Что же до особого назначения философской поэзии, то объяснение его требует пространных исторических экскурсов и особого анализа. Мне кажется, я назвал уже достаточно разновидностей поэзии, чтобы стало ясно, что специфическая для каждой из этих разновидностей функция сопрягается с функциями иного рода: функции драматической поэзии — с назначением драмы, дидактической поэзии-информации — с функциями самого предмета информации, дидактической поэзии, имеющей своим содержанием философии? религию, политику, мораль, — с функциями всех этих категорий. Можно подробно разобрать функции любой из этих разновидностей поэзии и все же оставить незатронутым вопрос о назначении самой поэзии. Ибо все эти функции способна взять на себя и проза.

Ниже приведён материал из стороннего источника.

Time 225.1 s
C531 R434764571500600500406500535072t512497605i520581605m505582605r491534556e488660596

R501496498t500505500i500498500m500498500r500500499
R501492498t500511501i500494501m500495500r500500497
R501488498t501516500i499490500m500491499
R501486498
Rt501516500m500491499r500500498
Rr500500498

Но прежде чем приступить к дальнейшему, я хотел бы отвести одно возможное возражение. Нередко к поэзии, ставящей перед собой ту или иную цель, к поэзии, в которой защщдашхся те или иные социальные, моральные, политические или религиозные идеи, относятся недоверчива. И особенно часто утверждают, что это не поэзия, когда не соглашаются именно с теми идеями, которые выдвигает поэт; и наоборот, за истинную поэзию принимают стихи, в которых излагаются мнения, вызывающие сочувствие. Я считаю, что вопрос о том, подчиняет ли поэт свое творчество пропаганде какой-то общественной позиции или ее опровержению, не имеет значения. Плохие стихи ненадолго могут приобрести популярность, если поэт выразил распространенную в данный момент точку зрения; но истинная поэзия не перестает быть поэзией и после того, как эта точка зрения меняется, и даже после того, как вопросы, вызывавшие у поэта столь страстный отклик, вообще больше никого уже не волнуют. Поэма Лукреция остается великой поэмой, хотя его представления о физике и астрономии давно уже опровергнуты; поэзия Драйдена остается поэзией, хотя нас нимало не занимают религиозные дебаты XVII века; и точно так же великие поэмы прошлого по-прежнему могут доставлять нам огромное удовольствие, хотя все, о чем в них говорится, мы теперь изложили бы прозой.